等級で保障は変わる

後遺障害は、いわばどの級に認定されるか、という点において保障額が異なります。ということは、方法を間違えば本来受けられるはずの保障が受けられない可能性もあるということです。弁護士に依頼しないなら、そういったリスクもあるということです。そのリスクを考えた時、費用との兼ね合いとも比較するなら、弁護士に依頼するメリットは高い、と言えます。では、デメリットはあるのでしょうか。まず、依頼したからといって失敗は全くしない、ということではありません。100%の保障はどこも謳っていません。

また、これからの事を考えても、やはり可能な限り多くの保障を受けた方が良い、と言えます。特に慰謝料は、どのような基準で計算するかによって金額も変わってきますから、私達自身も、依頼する前にその状況についてきちんと把握する、ということが必要です。

交通事故は難しい問題だからこそ、弁護士に依頼することによって、確実、そして迅速に物事を進展させる必要があります。
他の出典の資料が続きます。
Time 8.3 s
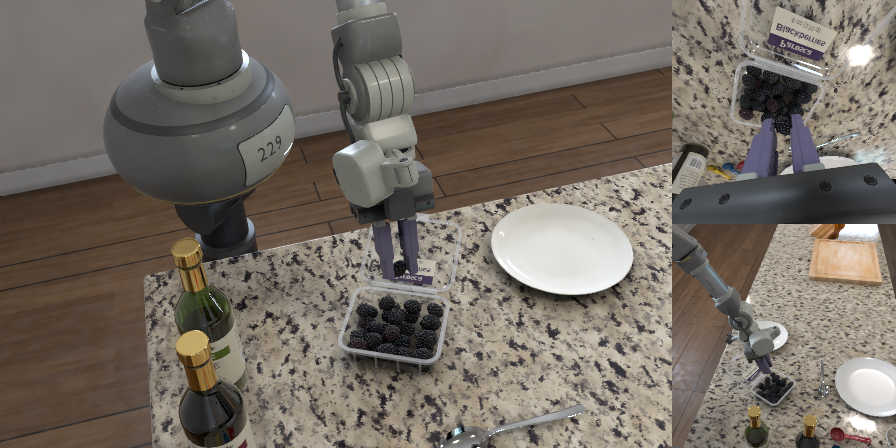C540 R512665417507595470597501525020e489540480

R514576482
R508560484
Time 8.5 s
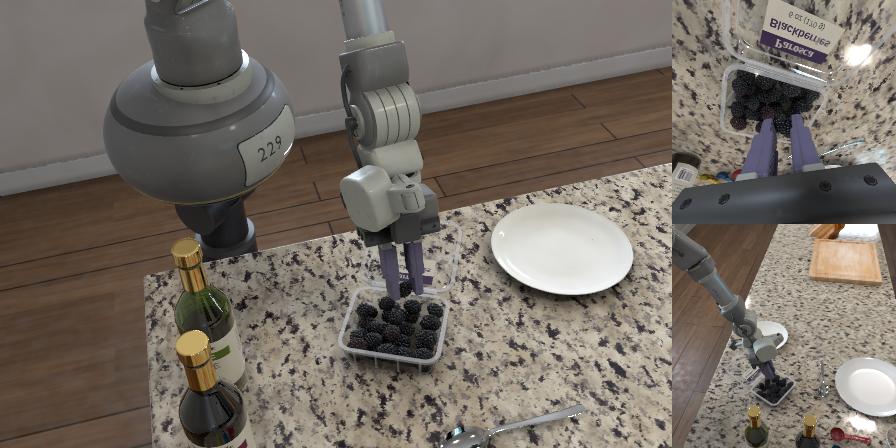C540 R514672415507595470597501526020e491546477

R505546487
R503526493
加えて、本当の望みとは、そういった事故に巻き込まれないことや他人を招かないことですから、その自分が行っている運転においても、再度見直しをしてみるなら、より高い希望へと近づいていくでしょう。

後遺症の申請・認定とは

交通事故によって生じ得る後遺障害は、ただ自分がその症状を有していることを表しているだけでは、第三者から見て後遺障害を持っているということを証明することにはなりません。私達は賠償を受けるためにも正式に、いわゆる後遺障害の『等級』を受けて、対象者であることを示す必要があります。等級には、主に1級から14級までがあり、上の級は介護が必要な状態にまでなる症状も該当します。下は、交通事故で起きやすいむちうちに関しても、該当します。ただし、むちうちだとしても書類の作成の仕方によっては14級に該当しないこともありますから、やはりこの点を考えても弁護士に依頼した方が確実であると言えます。

そうして認定してもらってはじめて後遺障害であることを証明することができます。この後遺障害における保障(慰謝料)は、その等級が上がればあがるほど金額は高くなりますが、それにおいて基準が変わっても金額が変動します。もし弁護士基準で、慰謝料を請求することができれば、過去の事例に遭ったように100万円以上高くなることもあり得ます。
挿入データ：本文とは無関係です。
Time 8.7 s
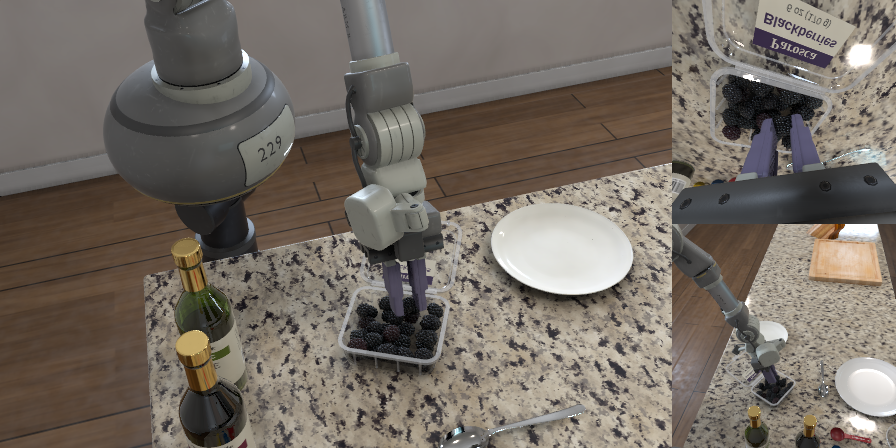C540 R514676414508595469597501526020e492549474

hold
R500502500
後遺症の申請や認定において、より確実性を取るのであれば、弁護士に相談して、どのくらい変わってくるか、という点などを知っておくと良いでしょう。

示談をしてはいけない理由

交通事故に関して、私達が気を付けなければならない点があります。後遺症について考える前に、まずは『示談』について考えてみましょう。示談交渉は、交通事故の処理として行われることがあるものですが、安易に示談交渉をしてしまうことにはリスクがあります。例えば、実際は『物損』ということで折り合いが付いた…と思っていた事故であっても、本当は『人身』事故であった、ということがあり得ます。

例えば、事故が起きたその場では、自分の見には何ら怪我がないように思えることがあります。それ自体は良いことです。ですから、大した損害も無いので、そこで示談、としてしまうかもしれません。しかし、後日になって、自分に後遺障害があることが分かりました。それが、交通事故によってなりやすい、『むちうち』です。むちうちは、後遺障害第14級に該当しますから、賠償の対象となります。しかし、一度行ってしまった示談を覆すことは難しいために、それが『リスク』となってしまうのです。

ですから、むち打ちのような症状が少しでもあるなら、診察を受け、もしそうであればきちんと後遺障害認定をしてもらうことが必要です。それによって、受け取ることができる金額が、大幅に変わる可能性があります。